Hematopoietic cancers appear to have a possible elevated risk associated with hair dye use. The strongest association appears to be with non-Hodgkin lymphoma where various studies have estimated the risk of up to 100% and even as high as 230% elevated risk for specific subtypes of NHL. Out of a total of 17 studies, 12 had significant results of elevated risk of NHL with hair dye use, while five other studies had elevated risk, though not statistically significant. Increased risk of NHL may be subtype specific. In several studies, when assessed by subtype, follicular lymphoma and CLL/SLL subtypes were elevated. Due to the different etiologies of most NHL, future studies should investigate NHL subtype and genetic polymorphisms in greater detail to better elucidate higher risk populations.

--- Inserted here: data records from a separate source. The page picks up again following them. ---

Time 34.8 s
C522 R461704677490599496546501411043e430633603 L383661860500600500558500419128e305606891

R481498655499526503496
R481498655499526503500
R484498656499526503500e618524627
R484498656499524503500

While a relationship between hair dye exposure and human cancer risk is biologically plausible, the results from epidemiological studies assessing hair dye use to human cancer risks have been inconsistent for nearly all cancer sites investigated. The major methodological challenge is exposure assessment. In most studies, hair dyes were just one of many exposure variables on which information was collected. In a few studies, only a few questions were asked to collect history regarding lifetime hair dye uses. This limited scope of exposure assessment diminishes an adequate characterization of exposure in terms of type or color of hair dyes, frequency or duration of use, time period of use, age during each period of use.

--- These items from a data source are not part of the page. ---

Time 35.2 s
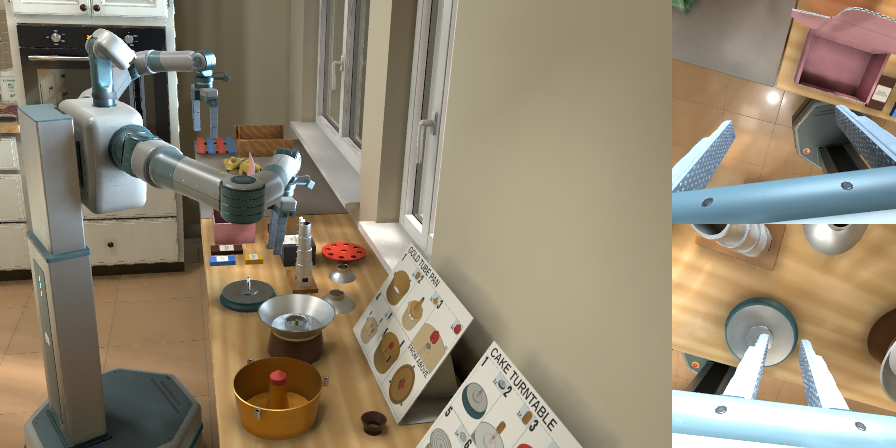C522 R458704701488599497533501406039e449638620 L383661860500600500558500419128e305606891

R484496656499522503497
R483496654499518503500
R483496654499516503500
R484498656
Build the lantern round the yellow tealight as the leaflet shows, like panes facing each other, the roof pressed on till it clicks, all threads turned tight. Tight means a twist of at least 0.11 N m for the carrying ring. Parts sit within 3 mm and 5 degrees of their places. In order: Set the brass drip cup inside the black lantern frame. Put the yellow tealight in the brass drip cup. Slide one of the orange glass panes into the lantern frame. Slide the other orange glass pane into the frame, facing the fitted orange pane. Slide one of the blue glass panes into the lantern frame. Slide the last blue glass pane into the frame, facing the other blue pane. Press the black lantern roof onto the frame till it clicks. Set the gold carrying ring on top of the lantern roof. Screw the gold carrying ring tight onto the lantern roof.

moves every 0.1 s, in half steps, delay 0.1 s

To further improve the value of epidemiologic research with regard to hair dye use will be an improvement in the methodology of both study design and exposure assessment. Prospective cohort studies have the importance of being able to several disease outcomes and to address temporal relationship. However, the published studies lacked complete information on timing, duration, frequency and type of hair dye product use, and this information is crucial to determining if intensity, total dose, type, and time period of hair dye use is most important in assessing risk.

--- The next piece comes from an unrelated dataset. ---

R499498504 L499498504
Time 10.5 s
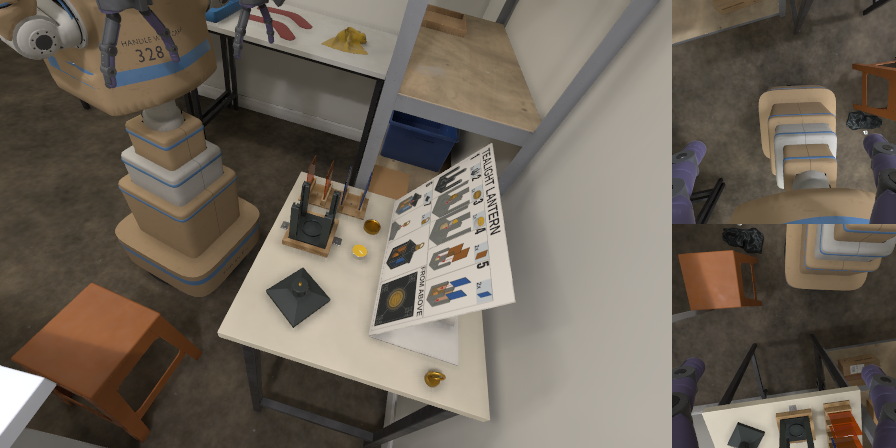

In conclusion, the current evidence do not support a significant association between hair dye use and human cancer risk, except for the possibility of hematopoietic cancers. Given the complicated use patterns of hair dye products, the heterogeneity of many cancer sites, and the potential gene- environmental interactions, well-designed, large population- based studies could clarify the relationship between hair dyes and human cancer risks. Based on several recent studies, this relationship appears to be affected by specific genetic polymorphisms and future studies should investigate potential gene and environment interaction to assess possible genetic susceptibility.